Срок приговора был снижен до десяти лет – низший предел по этой статье.
– Вы уже отсидели четыре года, – напомнил Фрейзер. – При хорошем поведении – еще три года, и окажетесь на свободе.
Три года? Только три года?
Для нового Гейба это пустяк! Всего тридцать шесть месяцев.
– Не знаю, как благодарить вас, мистер Фрейзер! Понимаете, сейчас я в состоянии заплатить всего половину гонорара.
Ангус улыбнулся. Он был богатым человеком, не привыкшим делать одолжение бывшим торчкам. Но в данном случае был счастлив, что Клер Маккормак вывернула ему руки. В мальчишке было что-то… труднообъяснимое словами. Однако Гейб Макгрегор стал для него еще одной причиной радоваться жизни.
– Об этом не волнуйся, Гейб. Когда-нибудь ты обязательно мне заплатишь. Я уверен.
– Клянусь, сэр. Клянусь могилой отца, я заплачу вам вдесятеро больше, чем должен. Когда-нибудь.
Оказалось, что Маршалла Грешема арестовали за мошенничество.
– И сколько же денег ты свистнул?
Подобного рода вопросы Маршалл мог вытерпеть только от Макгрегора. Эти двое стали неразлучными друзьями.
– Ни цента. Поэтому и подаю апелляцию. Другое дело, что я переместил небольшую сумму.
– Это сколько?
Маршалл позволил себе легкую, но гордую улыбку:
– Двести шестьдесят миллионов.
Потрясенный, Гейб молчал с минуту, прежде чем спросить:
– В каком ты бизнесе, Маршалл?
– Недвижимость.
Снова минутное молчание.
– Маршалл!
– Ну что еще?
– Думаю, мне тоже хотелось бы изучать этот бизнес.
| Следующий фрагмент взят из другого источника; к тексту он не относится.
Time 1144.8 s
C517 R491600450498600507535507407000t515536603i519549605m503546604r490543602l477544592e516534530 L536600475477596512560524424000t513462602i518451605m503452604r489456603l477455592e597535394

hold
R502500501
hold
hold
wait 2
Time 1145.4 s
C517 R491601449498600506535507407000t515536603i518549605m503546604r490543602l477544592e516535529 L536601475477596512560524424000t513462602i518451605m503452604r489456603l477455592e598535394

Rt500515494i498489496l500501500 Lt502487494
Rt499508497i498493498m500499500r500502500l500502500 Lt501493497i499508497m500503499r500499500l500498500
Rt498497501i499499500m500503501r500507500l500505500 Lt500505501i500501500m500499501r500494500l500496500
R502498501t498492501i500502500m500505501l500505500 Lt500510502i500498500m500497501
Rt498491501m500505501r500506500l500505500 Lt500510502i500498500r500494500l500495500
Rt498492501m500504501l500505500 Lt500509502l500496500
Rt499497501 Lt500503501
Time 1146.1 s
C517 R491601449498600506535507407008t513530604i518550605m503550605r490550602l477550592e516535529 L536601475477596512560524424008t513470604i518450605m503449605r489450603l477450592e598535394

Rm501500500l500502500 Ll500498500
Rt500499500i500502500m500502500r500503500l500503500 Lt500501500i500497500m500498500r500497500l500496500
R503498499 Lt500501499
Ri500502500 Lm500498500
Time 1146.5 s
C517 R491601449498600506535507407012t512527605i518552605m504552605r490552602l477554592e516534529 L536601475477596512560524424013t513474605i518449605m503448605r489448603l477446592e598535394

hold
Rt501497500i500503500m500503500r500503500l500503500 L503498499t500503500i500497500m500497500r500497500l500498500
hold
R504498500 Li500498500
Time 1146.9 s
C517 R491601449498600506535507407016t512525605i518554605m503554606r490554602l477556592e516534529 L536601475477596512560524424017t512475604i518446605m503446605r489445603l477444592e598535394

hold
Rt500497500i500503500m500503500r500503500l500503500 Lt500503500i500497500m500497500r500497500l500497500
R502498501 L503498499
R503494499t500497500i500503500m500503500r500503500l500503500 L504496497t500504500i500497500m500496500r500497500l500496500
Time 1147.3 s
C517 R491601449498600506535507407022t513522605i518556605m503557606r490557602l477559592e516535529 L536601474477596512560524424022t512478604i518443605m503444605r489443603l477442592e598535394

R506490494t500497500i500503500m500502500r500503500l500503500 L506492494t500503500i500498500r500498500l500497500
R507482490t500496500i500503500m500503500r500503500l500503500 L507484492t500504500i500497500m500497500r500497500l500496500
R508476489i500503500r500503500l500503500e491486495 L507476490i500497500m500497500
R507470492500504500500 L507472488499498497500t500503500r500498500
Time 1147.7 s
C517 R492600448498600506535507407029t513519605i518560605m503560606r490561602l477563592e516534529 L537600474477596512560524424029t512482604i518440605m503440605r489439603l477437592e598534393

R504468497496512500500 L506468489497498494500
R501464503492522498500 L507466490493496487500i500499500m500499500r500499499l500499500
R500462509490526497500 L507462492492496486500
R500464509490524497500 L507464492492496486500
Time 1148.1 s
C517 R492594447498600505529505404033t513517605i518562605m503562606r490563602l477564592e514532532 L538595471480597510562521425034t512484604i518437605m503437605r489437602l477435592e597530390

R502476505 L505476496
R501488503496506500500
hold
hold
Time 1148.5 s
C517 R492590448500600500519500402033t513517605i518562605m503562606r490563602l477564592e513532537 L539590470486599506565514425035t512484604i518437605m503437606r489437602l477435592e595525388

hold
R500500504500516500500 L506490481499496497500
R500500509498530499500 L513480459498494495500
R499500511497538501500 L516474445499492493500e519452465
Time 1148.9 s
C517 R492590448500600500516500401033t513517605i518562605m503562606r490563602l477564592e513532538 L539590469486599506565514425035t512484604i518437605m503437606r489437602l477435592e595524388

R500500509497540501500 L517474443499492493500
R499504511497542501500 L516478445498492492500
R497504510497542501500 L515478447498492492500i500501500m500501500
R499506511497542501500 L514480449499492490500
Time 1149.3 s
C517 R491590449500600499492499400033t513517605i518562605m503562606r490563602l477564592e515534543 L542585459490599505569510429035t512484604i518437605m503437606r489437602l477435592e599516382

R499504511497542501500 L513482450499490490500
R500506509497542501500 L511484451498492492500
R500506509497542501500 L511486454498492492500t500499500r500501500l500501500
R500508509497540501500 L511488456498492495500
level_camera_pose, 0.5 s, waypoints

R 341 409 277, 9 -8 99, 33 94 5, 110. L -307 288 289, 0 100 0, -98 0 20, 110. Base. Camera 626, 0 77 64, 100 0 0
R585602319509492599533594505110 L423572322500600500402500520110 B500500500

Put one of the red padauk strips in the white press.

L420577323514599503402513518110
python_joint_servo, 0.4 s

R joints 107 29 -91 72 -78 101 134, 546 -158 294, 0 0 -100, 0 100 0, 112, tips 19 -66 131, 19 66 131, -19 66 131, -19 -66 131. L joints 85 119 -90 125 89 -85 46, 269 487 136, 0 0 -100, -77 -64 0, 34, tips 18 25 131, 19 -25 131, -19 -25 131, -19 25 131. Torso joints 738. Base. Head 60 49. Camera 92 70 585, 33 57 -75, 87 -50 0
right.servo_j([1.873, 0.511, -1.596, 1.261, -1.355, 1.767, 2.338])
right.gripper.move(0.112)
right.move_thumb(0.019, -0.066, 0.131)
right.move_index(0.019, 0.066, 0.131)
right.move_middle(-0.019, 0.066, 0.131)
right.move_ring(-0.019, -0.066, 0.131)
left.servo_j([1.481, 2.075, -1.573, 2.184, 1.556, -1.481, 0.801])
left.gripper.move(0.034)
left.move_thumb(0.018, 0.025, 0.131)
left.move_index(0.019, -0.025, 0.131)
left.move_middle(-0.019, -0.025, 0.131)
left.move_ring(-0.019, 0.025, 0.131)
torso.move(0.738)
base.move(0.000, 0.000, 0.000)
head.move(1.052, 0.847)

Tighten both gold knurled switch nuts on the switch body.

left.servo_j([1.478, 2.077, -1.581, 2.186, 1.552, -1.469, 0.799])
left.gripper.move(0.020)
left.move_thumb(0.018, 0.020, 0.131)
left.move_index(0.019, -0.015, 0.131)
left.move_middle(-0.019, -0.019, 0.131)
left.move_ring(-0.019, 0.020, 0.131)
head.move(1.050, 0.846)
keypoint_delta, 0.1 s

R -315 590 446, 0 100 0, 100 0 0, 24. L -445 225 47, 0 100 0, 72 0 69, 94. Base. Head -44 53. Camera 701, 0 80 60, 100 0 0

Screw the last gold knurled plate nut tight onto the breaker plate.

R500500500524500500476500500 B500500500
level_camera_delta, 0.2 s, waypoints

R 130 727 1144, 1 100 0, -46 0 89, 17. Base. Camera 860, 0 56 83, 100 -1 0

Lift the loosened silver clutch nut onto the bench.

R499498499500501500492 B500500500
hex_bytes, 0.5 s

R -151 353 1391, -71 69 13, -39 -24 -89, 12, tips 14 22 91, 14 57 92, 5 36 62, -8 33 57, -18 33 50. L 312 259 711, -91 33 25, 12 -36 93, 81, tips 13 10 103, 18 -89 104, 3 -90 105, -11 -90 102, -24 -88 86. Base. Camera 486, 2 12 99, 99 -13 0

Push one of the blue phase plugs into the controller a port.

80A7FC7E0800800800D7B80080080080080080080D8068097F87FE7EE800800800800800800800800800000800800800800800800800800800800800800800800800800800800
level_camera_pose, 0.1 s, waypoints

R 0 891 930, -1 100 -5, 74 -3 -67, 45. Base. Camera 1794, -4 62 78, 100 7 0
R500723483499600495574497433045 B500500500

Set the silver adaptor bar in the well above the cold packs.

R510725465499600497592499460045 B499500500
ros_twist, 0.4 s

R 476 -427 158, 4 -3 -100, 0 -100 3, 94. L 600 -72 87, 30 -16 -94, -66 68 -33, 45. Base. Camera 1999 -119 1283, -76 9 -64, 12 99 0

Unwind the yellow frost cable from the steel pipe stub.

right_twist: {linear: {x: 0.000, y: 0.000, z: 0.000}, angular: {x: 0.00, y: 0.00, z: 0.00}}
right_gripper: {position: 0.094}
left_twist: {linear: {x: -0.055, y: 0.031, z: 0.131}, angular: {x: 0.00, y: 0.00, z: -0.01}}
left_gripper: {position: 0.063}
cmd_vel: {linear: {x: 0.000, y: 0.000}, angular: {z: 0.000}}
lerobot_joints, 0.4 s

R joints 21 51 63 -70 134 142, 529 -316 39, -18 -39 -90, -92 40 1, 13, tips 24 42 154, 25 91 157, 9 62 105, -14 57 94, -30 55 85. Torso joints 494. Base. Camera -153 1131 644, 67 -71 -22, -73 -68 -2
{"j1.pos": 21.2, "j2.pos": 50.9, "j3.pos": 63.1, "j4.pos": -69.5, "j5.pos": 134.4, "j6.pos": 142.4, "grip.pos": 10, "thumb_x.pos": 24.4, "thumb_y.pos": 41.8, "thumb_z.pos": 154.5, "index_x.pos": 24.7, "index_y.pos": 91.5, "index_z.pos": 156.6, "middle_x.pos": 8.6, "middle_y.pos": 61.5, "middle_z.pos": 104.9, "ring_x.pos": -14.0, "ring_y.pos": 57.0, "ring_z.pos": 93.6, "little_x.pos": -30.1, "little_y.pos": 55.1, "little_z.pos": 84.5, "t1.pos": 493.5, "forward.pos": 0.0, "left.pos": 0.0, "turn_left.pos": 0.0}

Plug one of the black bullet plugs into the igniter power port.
Ты мне поможешь?
Голубые глаза Маршалла Грешема сверкнули ярче обычного:
– Ну разумеется, Гейбриел. Буду счастлив стать твоим наставником.
И неожиданно тридцать шесть месяцев показались тридцатью шестью минутами.
Так мало времени, и столько всего нужно выучить. Индексы, процентные ставки, цены за квадратный фут, стоимость строительства, основы архитектурного надзора. Все это продолжалось и продолжалось, пока Гейбу не стало казаться, что он постигает не только новый предмет, но и учится новому образу мышления.
– За последние несколько лет рынок почти полностью изменился, – сказал как-то Маршалл. – И все эти новые интернетовские деньги…
Брезгливо качнув головой, он добавил:
– Люди окончательно слетели с катушек. Не слушай никого, кто скажет, будто основные рыночные силы как-то отличаются от тех, которые были раньше.
Гейб молча кивнул, впитывая советы Маршалла, отныне ставшие его наркотиком. Он слушал и не мог наслушаться. Каждое слово из уст Маршалла звенело золотом. Дышало надеждой. Будущее Гейба обретало плоть.
– Местоположение. Это ключевое слово. Если бы мне пришлось начать с нуля, я бы держался подальше от Лондона.
Гейб вопросительно уставился на него.
– Цены слишком взвинчены. Слишком много чертовых поляков. И русских. Слишком много препятствий придется преодолеть. Честно говоря, я вообще забыл бы об Англии. И Америке. Тебе необходим развивающийся рынок. Начни с нижнего этажа. Как я когда-то.